A proibição do uso de celulares dentro de quartéis da Marinha do Brasil vem causando polêmica entre militares da força. A determinação foi dada pelo Almirantado e divulgada por meio de comunicado enviado pela Diretoria de Comunicações e Tecnologia da Informação da Marinha.
A ordem bane a entrada de dispositivos como celulares, tablets e câmeras nos quartéis. Entre militares da força, a ordem ganhou repercussão também pelo fato de que grande parte da comunicação e das informações de trabalho circulam por meio do WhatsApp, aplicativo da empresa estadunidense Meta (atividades proibidas na Rússia por serem consideradas extremistas).
Ademais, para alguns há o argumento de que, sem uma corregedoria e temendo punições ao fazer denúncias internamente, muitos militares recorrem ao registro de imagens para denunciar problemas e buscar melhorias nas condições de trabalho.
Em entrevista à Sputnik Brasil, especialistas afirmam que a postura do Almirantado está de acordo com uma tendência global de proteção da força.
Robinson Farinazzo, especialista militar e oficial da reserva da
Marinha do Brasil, explica que
o comando da Marinha tem consciência de quais são as necessidades e fragilidades da força em relação à segurança.
Ele frisa que a questão não envolve apenas o Brasil, mas também as Forças Armadas de outros países, e cita um episódio ocorrido em 2018, nos EUA, quando informações sensíveis sobre a localização, a equipe de bases militares e os postos de espionagem secretos do país foram divulgados inadvertidamente por militares em serviço que faziam uso do Strava — aplicativo de exercícios físicos que permite que usuários registrem e compartilhem seus treinos e que usa o GPS para criar um mapa das atividades.
Recentemente, o uso do mesmo aplicativo por militares da Marinha francesa resultou na divulgação de informações sigilosas sobre localização e programação da base de Brest, na região da Bretanha, onde fica o mais crítico componente naval de dissuasão nuclear da França: os quatro
"barcos pretos", como são chamados os
submarinos de mísseis balísticos de propulsão nuclear da França.
O especialista acrescenta que é preciso lembrar que
"o trabalho militar é um trabalho bastante sensível", com
circulação de informações estratégicas que não podem sair do âmbito da força.
"Então é legítimo haver muita preocupação exatamente nesse sentido. A gente precisa lembrar que não são só os militares brasileiros que estão preocupados com isso."

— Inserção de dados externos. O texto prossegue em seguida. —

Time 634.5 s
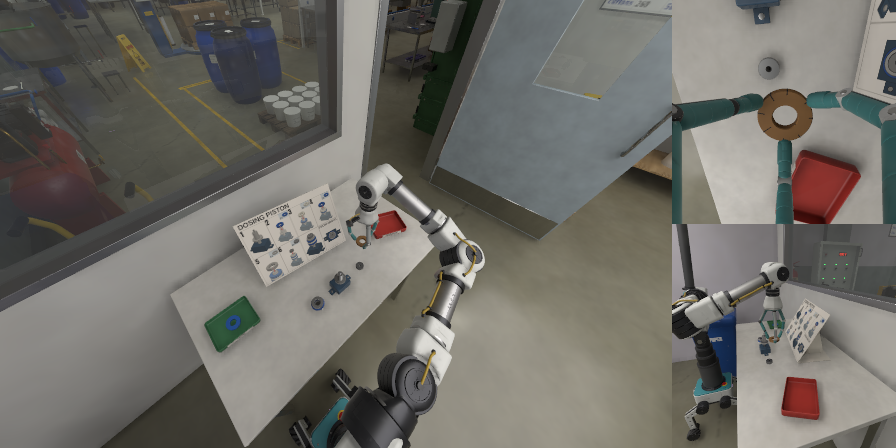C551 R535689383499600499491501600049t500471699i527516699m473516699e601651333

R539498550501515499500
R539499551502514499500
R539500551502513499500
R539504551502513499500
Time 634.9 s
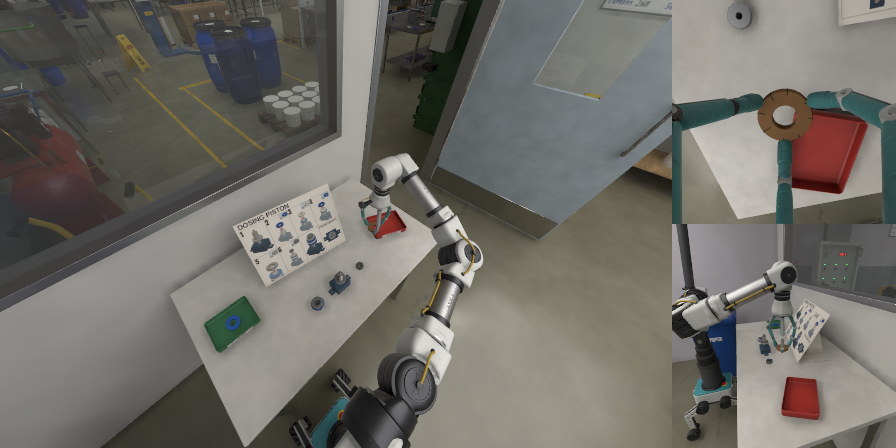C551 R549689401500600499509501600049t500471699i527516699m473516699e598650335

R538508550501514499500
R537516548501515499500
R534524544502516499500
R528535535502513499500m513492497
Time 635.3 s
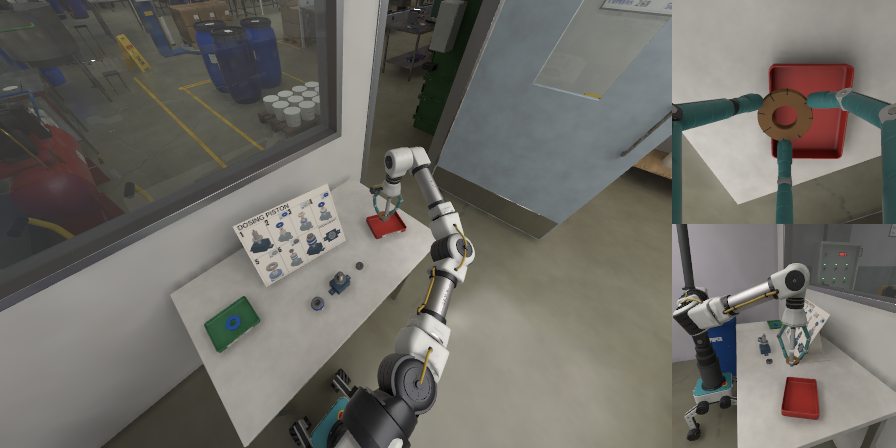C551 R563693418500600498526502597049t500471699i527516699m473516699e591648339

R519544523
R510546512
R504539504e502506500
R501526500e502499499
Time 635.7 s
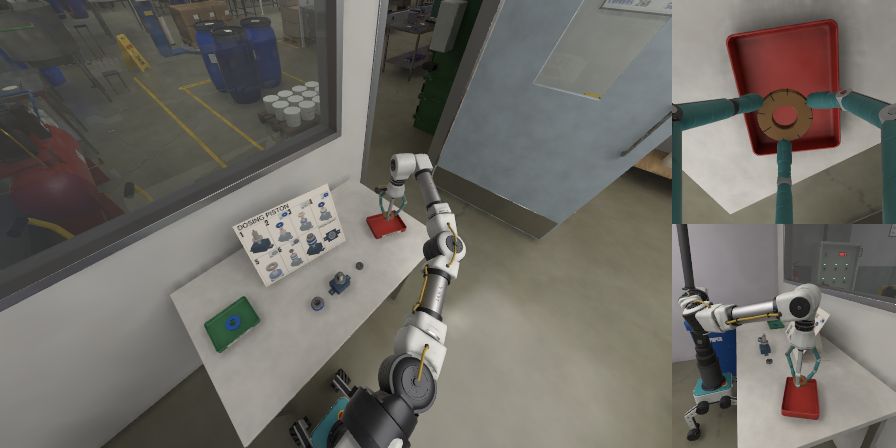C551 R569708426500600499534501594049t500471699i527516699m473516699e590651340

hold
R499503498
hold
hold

Farinazzo destaca que as Forças Armadas do Brasil precisam ter "um serviço de mensagem instantânea, encriptado, com tecnologia de ponta, que seja o máximo possível refratário à decodificação".
Pedro Paulo Rezende, especialista em assuntos militares, destaca que a Marinha está apenas seguindo uma tendência mundial, uma vez que o uso de celulares dentro de unidades militares é restrito na maioria dos países.
Ele explica que a questão teve início quando um caça dos EUA fez um pouso de emergência por problemas de combustível na base de São Pedro da Aldeia, no Rio de Janeiro. A imagem do pouso foi registrada e chegou até o celular de um capitão de fragata da Marinha do Brasil.
"A imagem não deveria ser divulgada dessa forma, então surgiu esse problema que a Marinha resolveu enfrentar de maneira radical", explica.
Segundo Rezende, o argumento sobre celulares ajudarem no registro de possíveis irregularidades é bem questionável, uma vez que, dentro de uma organização militar, não é permitido mostrar dados que estão sob sigilo.
Ele acrescenta que o Brasil não tem uma tradição guerreira. A questão de segurança nas Forças Armadas é sempre deixada para segundo plano, mas considera que, no futuro, outras unidades militares, outras forças vão adotar medidas similares, que poderiam impedir casos de vazamento que causem controvérsia, como o ocorrido no ano passado.
"O Exército teve imagens de uma formatura divulgada e, na formatura, comemoraram com funk", afirma.